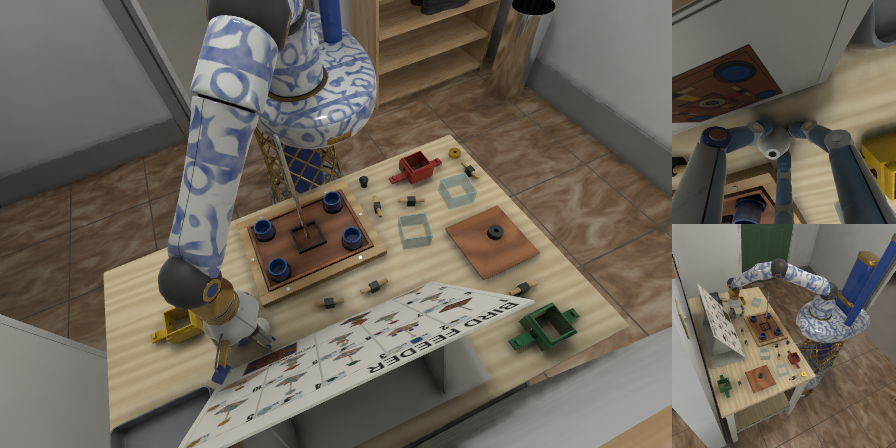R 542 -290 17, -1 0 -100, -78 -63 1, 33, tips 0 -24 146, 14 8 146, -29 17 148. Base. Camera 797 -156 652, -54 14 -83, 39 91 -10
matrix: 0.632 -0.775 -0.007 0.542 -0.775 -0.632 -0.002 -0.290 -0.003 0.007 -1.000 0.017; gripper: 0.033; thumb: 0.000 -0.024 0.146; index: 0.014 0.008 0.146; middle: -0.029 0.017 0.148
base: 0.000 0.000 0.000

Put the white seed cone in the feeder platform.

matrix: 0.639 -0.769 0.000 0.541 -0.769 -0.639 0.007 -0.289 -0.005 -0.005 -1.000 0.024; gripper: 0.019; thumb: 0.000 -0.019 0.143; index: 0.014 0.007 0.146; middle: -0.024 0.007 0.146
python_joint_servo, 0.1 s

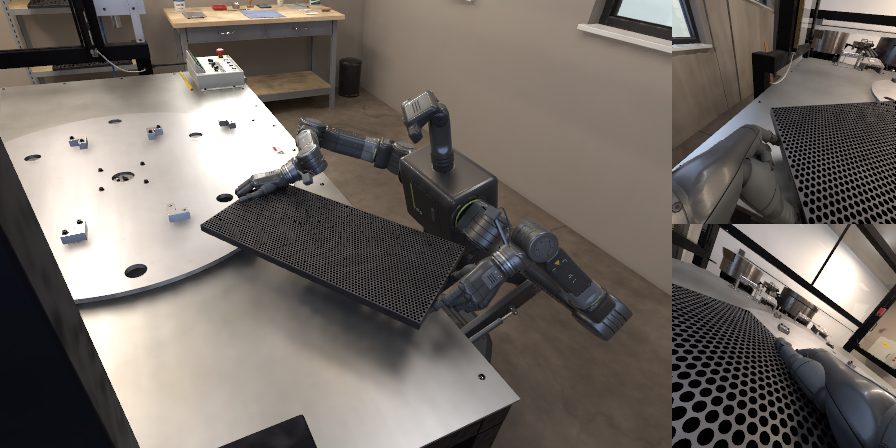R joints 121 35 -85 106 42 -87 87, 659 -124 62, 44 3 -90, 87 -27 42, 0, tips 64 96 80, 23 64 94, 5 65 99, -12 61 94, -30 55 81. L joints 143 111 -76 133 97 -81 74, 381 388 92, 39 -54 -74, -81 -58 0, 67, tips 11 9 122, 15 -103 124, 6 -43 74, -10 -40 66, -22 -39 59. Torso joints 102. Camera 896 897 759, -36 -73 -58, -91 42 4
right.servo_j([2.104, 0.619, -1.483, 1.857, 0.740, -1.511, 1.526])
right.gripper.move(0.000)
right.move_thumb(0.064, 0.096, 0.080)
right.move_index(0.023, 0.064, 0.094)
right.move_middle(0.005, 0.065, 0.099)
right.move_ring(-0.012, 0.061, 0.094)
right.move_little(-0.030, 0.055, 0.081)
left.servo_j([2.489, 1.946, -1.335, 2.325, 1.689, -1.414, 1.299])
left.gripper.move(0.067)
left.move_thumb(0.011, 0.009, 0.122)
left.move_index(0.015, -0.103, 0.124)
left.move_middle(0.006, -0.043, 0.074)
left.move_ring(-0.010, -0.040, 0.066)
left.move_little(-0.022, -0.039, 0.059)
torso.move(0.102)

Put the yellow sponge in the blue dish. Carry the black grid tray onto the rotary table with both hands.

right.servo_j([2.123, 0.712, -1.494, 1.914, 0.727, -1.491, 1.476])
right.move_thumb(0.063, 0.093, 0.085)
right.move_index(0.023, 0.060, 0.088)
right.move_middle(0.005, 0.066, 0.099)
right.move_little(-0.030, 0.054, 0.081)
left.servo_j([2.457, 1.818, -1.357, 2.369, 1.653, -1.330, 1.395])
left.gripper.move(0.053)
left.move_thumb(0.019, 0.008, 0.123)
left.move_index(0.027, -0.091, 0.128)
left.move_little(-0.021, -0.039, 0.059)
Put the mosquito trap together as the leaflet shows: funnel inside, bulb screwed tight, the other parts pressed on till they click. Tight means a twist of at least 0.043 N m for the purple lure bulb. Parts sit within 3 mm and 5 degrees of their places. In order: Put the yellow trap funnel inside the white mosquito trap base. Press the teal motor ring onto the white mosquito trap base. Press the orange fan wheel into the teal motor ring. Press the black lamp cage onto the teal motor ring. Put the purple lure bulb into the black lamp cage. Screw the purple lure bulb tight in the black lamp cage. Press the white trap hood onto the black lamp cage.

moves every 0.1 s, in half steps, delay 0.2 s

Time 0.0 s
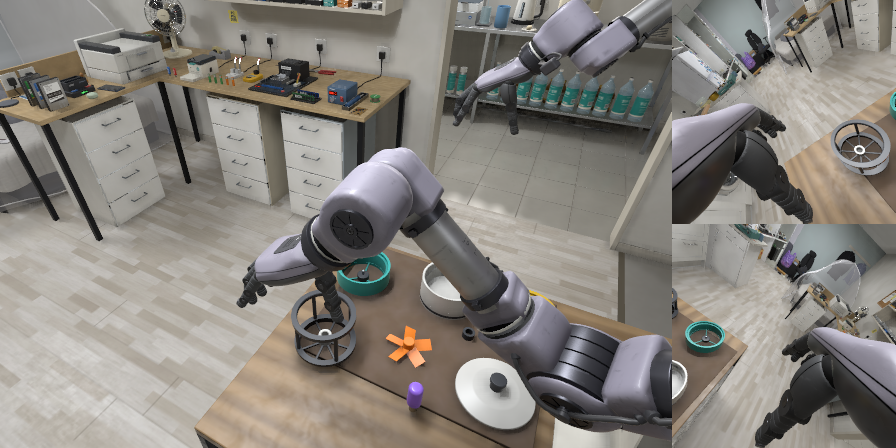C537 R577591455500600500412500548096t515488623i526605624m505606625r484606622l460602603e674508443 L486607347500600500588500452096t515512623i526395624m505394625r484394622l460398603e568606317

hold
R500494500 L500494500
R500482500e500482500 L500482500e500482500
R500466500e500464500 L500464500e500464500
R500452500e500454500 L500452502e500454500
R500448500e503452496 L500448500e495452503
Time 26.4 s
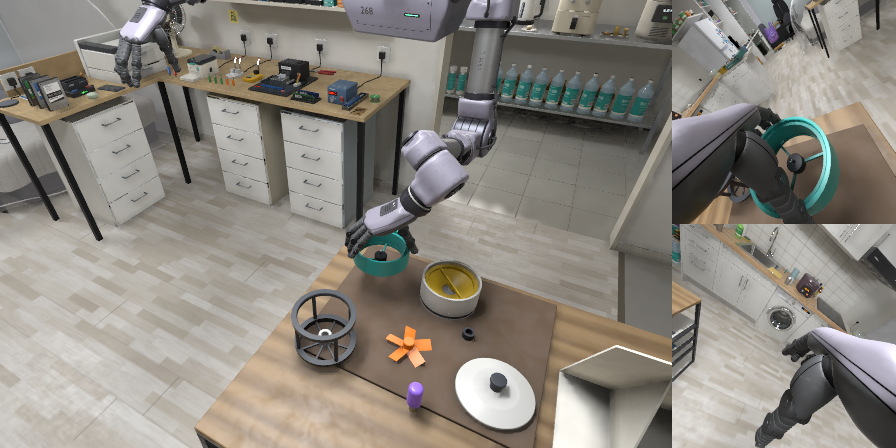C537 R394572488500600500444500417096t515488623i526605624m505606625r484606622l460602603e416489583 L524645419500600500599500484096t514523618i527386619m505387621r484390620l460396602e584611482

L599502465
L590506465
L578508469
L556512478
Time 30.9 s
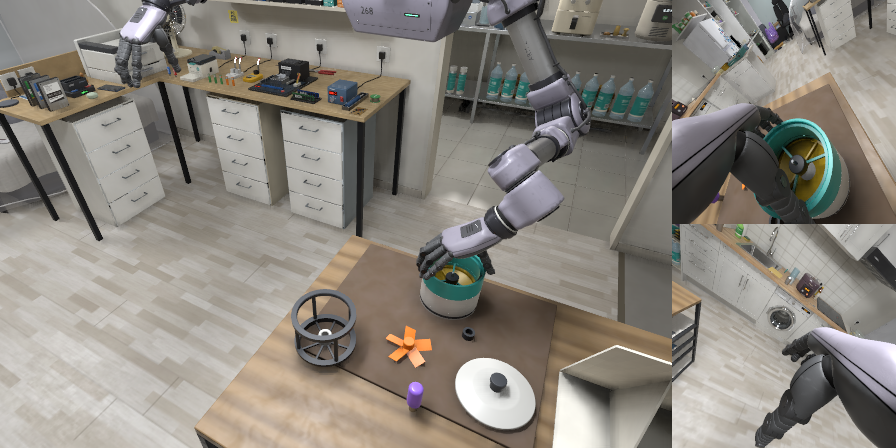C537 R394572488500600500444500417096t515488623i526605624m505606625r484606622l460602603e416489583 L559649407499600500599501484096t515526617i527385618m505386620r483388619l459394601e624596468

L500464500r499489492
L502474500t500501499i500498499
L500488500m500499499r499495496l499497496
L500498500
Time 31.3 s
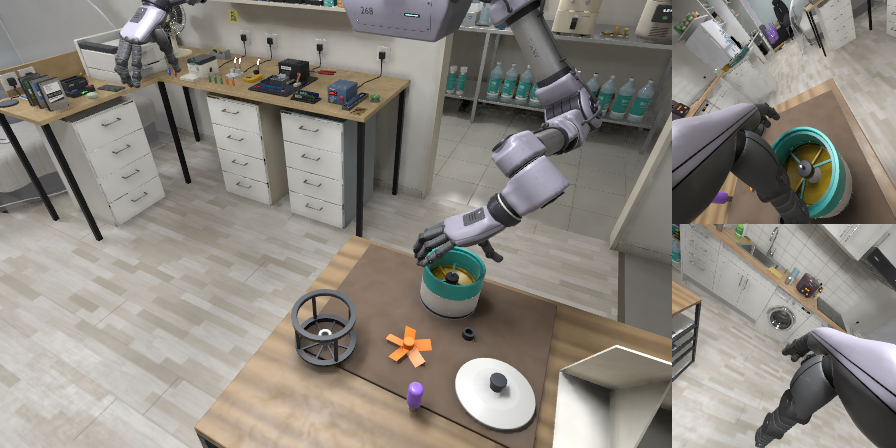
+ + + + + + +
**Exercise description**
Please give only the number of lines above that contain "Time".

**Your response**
4